Corporal Isaac Harrison Carman (November 17, 1841 to June 3, 1919) was an American soldier who fought in the American Civil War. Carman received the country's highest award for bravery during combat, the Medal of Honor, for his action during the Battle of Vicksburg in Mississippi on 22 May 1863. He was honored with the award on 25 February 1895. Poorly kept records by the United States Government incorrectly spell his name as Carmin / Carmen.

==Biography==
Carman was born on 17 November 1841 in Monmouth County, New Jersey. He joined the 48th Ohio Infantry in September 1861. He was promoted to corporal on 1 May 1863 and by 22 May he performed the act of gallantry that earned him the Medal of Honor. On that day his company was part of a general assault on a fort during the second major assault in the Battle of Vicksburg. Carman was serving as color guard and, though severely wounded in the leg by a bayonet, prevented the capture of the colors by the Confederate forces.

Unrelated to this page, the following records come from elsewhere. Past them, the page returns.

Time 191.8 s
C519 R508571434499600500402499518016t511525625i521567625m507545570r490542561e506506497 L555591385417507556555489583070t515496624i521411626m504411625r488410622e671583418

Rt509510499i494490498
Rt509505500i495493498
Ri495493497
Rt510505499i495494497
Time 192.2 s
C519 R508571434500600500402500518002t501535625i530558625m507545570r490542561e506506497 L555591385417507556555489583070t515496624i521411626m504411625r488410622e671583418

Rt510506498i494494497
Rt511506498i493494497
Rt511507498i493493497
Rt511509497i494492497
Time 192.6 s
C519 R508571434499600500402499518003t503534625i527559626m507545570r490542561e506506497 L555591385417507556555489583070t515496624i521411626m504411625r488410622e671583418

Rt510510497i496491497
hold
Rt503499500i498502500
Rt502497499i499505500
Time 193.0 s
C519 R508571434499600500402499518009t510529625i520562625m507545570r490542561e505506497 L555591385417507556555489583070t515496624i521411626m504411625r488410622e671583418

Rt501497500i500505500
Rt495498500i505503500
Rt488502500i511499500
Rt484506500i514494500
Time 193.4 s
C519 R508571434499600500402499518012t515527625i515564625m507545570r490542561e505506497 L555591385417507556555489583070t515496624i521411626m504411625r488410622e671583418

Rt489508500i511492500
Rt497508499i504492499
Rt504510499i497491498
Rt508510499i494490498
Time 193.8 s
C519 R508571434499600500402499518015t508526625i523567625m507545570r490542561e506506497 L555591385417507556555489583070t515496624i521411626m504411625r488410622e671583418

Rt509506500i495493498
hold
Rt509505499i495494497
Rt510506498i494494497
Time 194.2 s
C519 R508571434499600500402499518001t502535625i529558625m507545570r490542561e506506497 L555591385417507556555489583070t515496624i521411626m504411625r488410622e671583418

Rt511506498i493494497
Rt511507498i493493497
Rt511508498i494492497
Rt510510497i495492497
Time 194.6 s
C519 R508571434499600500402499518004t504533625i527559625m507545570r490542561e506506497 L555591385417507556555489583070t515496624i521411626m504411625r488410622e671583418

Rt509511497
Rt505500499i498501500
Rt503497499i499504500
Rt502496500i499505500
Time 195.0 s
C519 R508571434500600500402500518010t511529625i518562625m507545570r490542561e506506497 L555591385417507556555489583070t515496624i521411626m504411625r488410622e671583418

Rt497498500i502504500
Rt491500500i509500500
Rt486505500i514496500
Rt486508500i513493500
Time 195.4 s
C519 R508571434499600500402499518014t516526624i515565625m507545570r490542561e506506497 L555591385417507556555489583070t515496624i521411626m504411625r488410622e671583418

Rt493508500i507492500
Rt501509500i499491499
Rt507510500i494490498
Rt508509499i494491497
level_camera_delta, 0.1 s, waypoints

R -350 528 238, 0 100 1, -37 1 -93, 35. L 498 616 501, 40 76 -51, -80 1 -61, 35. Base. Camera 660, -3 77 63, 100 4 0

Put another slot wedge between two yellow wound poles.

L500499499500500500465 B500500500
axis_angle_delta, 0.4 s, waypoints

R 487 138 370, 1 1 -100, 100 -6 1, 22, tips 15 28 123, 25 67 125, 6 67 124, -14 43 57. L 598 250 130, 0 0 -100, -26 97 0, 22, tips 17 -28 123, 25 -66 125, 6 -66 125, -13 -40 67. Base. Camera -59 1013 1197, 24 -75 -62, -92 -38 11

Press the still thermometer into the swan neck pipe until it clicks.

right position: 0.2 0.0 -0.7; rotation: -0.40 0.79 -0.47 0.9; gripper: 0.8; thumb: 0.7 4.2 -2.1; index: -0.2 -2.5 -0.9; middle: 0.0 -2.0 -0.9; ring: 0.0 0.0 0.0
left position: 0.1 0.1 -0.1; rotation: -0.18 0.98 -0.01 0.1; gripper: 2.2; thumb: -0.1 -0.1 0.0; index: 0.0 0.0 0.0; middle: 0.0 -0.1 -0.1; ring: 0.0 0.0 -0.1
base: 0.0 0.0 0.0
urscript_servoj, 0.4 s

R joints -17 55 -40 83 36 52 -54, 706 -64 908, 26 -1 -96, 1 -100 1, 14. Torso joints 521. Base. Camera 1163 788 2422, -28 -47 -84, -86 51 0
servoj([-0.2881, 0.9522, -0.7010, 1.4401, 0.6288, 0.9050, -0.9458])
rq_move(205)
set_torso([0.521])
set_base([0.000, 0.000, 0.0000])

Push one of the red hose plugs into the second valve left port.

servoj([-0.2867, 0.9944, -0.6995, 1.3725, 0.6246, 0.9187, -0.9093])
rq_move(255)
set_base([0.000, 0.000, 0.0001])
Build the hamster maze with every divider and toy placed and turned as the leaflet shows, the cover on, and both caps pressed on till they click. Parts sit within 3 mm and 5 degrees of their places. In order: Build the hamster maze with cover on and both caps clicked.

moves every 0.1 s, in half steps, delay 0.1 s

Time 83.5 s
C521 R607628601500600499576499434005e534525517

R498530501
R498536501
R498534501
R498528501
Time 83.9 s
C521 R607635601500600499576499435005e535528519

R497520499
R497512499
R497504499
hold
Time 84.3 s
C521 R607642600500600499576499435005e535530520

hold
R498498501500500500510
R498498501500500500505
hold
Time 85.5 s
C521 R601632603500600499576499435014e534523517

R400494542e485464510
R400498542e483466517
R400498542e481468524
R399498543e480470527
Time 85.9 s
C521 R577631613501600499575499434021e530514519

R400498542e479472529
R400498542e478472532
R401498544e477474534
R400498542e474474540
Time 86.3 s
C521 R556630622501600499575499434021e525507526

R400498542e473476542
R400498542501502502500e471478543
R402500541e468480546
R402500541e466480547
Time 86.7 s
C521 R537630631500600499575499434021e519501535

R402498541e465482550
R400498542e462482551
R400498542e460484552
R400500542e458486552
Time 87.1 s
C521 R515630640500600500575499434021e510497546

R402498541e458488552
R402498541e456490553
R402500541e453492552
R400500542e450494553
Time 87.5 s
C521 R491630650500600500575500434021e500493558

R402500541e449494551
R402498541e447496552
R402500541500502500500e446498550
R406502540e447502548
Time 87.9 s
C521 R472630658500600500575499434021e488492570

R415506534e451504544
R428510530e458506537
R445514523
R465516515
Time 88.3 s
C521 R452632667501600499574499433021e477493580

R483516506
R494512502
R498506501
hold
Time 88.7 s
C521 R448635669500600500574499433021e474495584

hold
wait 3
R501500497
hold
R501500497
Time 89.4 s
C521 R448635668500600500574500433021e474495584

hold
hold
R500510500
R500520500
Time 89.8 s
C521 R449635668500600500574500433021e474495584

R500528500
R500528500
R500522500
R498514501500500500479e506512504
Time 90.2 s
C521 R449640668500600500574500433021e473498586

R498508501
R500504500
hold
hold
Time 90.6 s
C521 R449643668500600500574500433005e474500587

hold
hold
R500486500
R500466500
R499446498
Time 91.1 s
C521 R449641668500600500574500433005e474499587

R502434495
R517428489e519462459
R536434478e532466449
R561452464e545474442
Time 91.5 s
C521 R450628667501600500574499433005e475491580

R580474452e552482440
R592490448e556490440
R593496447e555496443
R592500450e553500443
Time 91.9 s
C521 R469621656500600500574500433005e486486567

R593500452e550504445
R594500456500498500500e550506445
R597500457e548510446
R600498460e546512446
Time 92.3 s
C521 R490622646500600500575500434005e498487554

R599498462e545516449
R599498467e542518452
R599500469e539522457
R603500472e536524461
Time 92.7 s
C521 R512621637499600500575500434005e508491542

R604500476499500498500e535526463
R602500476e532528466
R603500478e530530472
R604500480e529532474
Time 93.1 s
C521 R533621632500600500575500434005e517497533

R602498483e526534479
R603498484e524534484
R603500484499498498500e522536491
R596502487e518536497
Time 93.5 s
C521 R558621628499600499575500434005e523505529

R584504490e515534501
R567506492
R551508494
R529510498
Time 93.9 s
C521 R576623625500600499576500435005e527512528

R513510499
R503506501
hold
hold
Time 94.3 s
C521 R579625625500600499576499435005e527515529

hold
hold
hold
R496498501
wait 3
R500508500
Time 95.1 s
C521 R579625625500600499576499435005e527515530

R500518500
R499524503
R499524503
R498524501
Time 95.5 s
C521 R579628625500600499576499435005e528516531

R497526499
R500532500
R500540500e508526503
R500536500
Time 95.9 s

Carman was involved in other battles including at "Shiloh, Holly Springs, Corinth, Chickasaw Bluffs, Post [of] Arkansas, Port Gibson [and] Champion Hills". He also served a period of detached service aboard the Gunboat Chillicothe between 23 January 1863 and 18 April 1863. He was captured at the Battle of Mansfield, and was a prisoner of War at Camp Ford in Tyler, Texas from 8 April 1864 until his exchange on 3 November 1864. He mustered out of service on 1 December 1864.

Carman died on 3 June 1919.

==Medal of Honor citation==

Saved his regimental flag; also seized and threw a shell, with burning fuse, from among his comrades.